Earlier this month, Tesla announced plans to acquire Maxwell Technologies, an established, 380-employee ultracapacitor and storage materials firm for $218 million in an all-stock deal. It’s easy for a transaction of this sort to get lost in the Tesla media cycle.
Elon Musk was once intent on studying ultracapacitors at Stanford University, long before Tesla was even a gleam in his eye. Apparently, Musk is still charged up on the technology.
Maxwell’s total revenue was $91.6 million in the first nine months of 2018, with losses of $30.2 million. Revenue in 2017 was $130.3 million with losses of $43.1 million.
So why is Tesla paying above book value (but still not enough, according to some investors) for a money-losing firm (here’s Maxwell’s SEC filing)?
Does Tesla want ultracapacitors?
Maxwell’s core business is ultracapacitors, the wide-temperature-range, high-power-density energy storage component that can rapidly charge and discharge. Also known as supercaps or electronic double layer capacitors, ultracapacitors are geared for high-power and high-cycle applications.
Batteries use a chemical process to store energy, while ultracapacitors store a static electric charge — physically separating positive and negative charges.
Maxwell’s ultracaps deliver peak power as well as regenerative braking, voltage stabilization, backup power and hybrid stop/start. Ultracaps are also used to power the pitch control adjustment in wind turbines during sudden wind speed changes, since replacing batteries at 500 feet above the ground is tricky.
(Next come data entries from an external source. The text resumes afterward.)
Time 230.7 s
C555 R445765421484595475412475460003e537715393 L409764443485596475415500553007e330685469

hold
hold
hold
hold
In a previous interview, Maxwell’s CEO estimated that there is $5,000 worth of ultracaps in the typical wind turbine and $15,000 per electric bus. Maxwell declined to respond to GTM to update those figures.
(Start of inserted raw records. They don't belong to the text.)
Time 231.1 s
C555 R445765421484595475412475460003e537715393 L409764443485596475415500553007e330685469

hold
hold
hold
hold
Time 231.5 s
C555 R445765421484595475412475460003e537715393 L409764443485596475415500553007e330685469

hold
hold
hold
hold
Or dry electrode technology?
But Maxwell’s allure might not be its ultracapacitors — it might be the dry electrode technology developed by Maxwell that really intrigues Elon Musk.
The “dry” in “dry electrode technology” refers to an ultracapacitor manufacturing process that Maxwell claims can improve battery costs, performance and lifetime across a variety of lithium-ion battery chemistries.
Maxwell states, in a release, that its dry electrode manufacturing technology, historically used to make ultracapacitors, is “a breakthrough technology that can be applied to the manufacturing of batteries.”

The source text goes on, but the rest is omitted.